DAPT Duration
Safety and efficacy of the bioabsorbable polymer everolimus-eluting stent versus durable polymer drug-eluting stents in high-risk patients undergoing PCI: TWILIGHT-SYNERGY
U Baber, R Chandiramani, R Mehran et al.
Keywords: stent comparation; DES; bioabsorbable; durable polymer; high-risk patients
BACKGROUND - Data examining the safety and efficacy of the bioabsorbable polymer (BP) drug‐eluting stent (DES) as compared with durable polymer (DP) DES in high‐risk patients undergoing percutaneous coronary intervention (PCI) remain limited.
METHODS - We conducted a pre‐specified analysis among patients enrolled in the TWILIGHT trial treated with the SYNERGY BP‐DES or a DP‐DES. Following successful PCI and 3 months of ticagrelor plus aspirin, patients were randomized to aspirin or placebo for 1 year; DES choice was at physician discretion. The primary endpoint was target lesion failure (TLF) [composite of cardiac death, target vessel myocardial infarction (MI), clinically driven target lesion revascularization (TLR) or definite/probable stent thrombosis (ST)].

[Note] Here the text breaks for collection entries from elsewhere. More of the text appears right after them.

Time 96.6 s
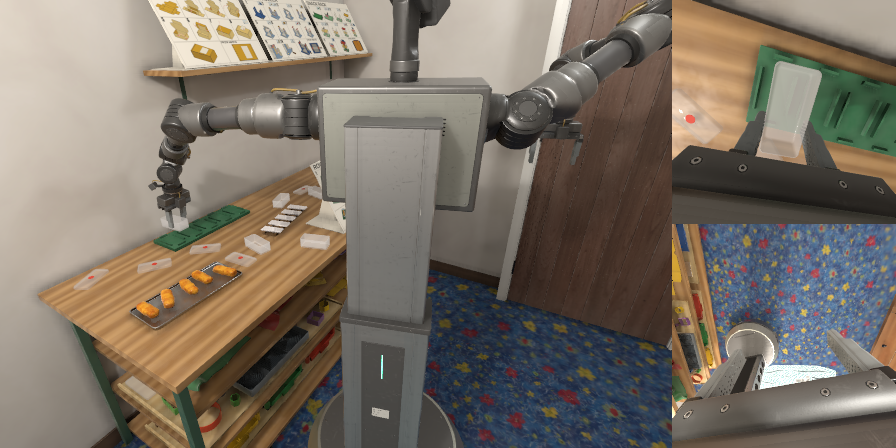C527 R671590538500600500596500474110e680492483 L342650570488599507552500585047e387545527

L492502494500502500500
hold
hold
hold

RESULTS - Among enrolled participants (N = 9006), 653 were treated exclusively with the SYNERGY BP‐DES and 6404 with a comparator DP‐DES. Over 15 months, TLF rates were 6.4% and 6.1% among those receiving a SYNERGY BP‐DES and a DP‐DES, respectively (adjusted HR 0.93; 95% CI 0.64 – 1.35; p = 0.72). The effect of ticagrelor monotherapy on Bleeding Academic Research Consortium (BARC) type 2, 3 or 5 bleeding and the composite of all‐cause death, MI or stroke was uniform across DES groups (both pint >0.10).
CONCLUSIONS - The safety and efficacy profile of the SYNERGY BP‐DES is comparable to that of contemporary DP‐DES in high‐risk patients undergoing PCI. Compared to ticagrelor plus aspirin, the effect of ticagrelor monotherapy is consistent among patients receiving SYNERGY BP‐DES or DP‐DES.